High-fidelity mockups: Galileo high-fidelity mode. For stakeholder-ready screens without the styling grind. If you need motion or interaction design, you will still need Framer or Figma prototyping.
Marketing graphics: Recraft or Canva Magic Studio. Galileo does not generate standalone graphics, social media images, or ad creative. Wrong tool for that job.
Developer handoff: Figma (after Galileo export). The Galileo → Figma → developer pipeline is the reason to use this tool at all. If your developers work from something other than Figma, Galileo's value proposition collapses.
This stack — Recraft for exploration, Relume for structure, Galileo for screens, Figma for polish — covers the full design workflow for roughly $60-80/mo in tool costs. A single freelance designer using this stack can comfortably handle 2-3 active projects without burning evenings.
One Thing I Would Change
Galileo's 3-export Free cap is the stingiest in the AI design category. Relume gives you a full free tier with unlimited sitemap generation. Recraft lets you generate 25 images per day on free. Figma AI is bundled with whatever Figma plan you already have.

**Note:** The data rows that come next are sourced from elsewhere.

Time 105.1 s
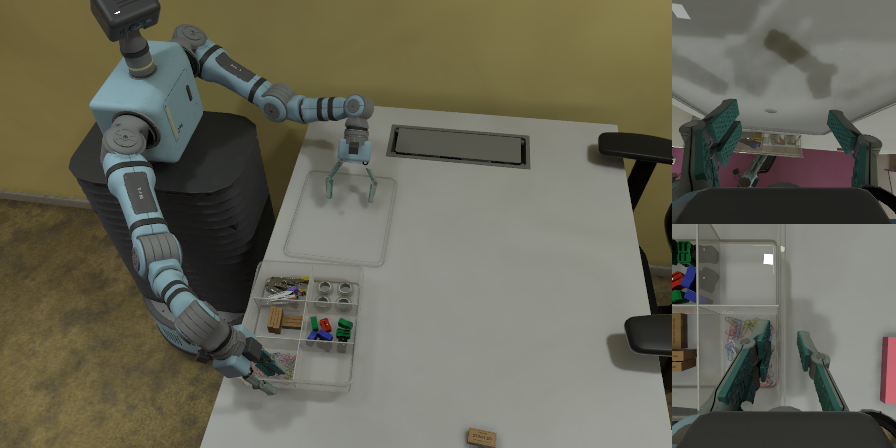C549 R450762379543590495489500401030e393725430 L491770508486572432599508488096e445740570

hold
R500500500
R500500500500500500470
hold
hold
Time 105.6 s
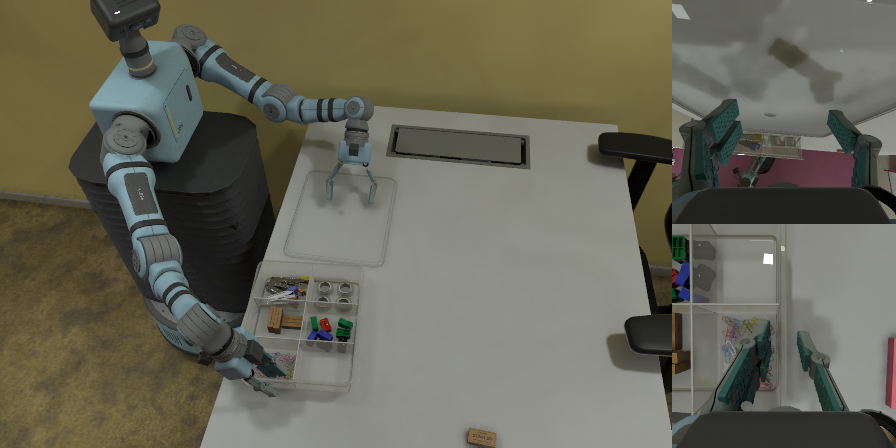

Three exports is not a trial. It is a tease. You barely finish evaluating the tool before the limit hits. I understand the business logic — Galileo's generation is computationally expensive and their unit economics probably require the cap. But from a user perspective, it feels hostile. Five or even 10 free exports would convert more users to Pro because they would have enough runway to integrate Galileo into a real project before the paywall appears.
I know three designers who tried Galileo Free, hit the limit mid-project, and walked away instead of upgrading. Not because the tool was bad — because the cap interrupted their flow at the worst possible moment. Galileo loses conversion-ready users to this friction.
If someone from Galileo reads this: bump Free to 5 exports. The marginal cost is tiny. The conversion lift would more than cover it.
I use Galileo AI Pro. I pay $19/mo. I get more than $19 of value every single month. Whether you will depends entirely on whether you design enough screens for the time savings to compound. Three exports on Free will tell you in one afternoon.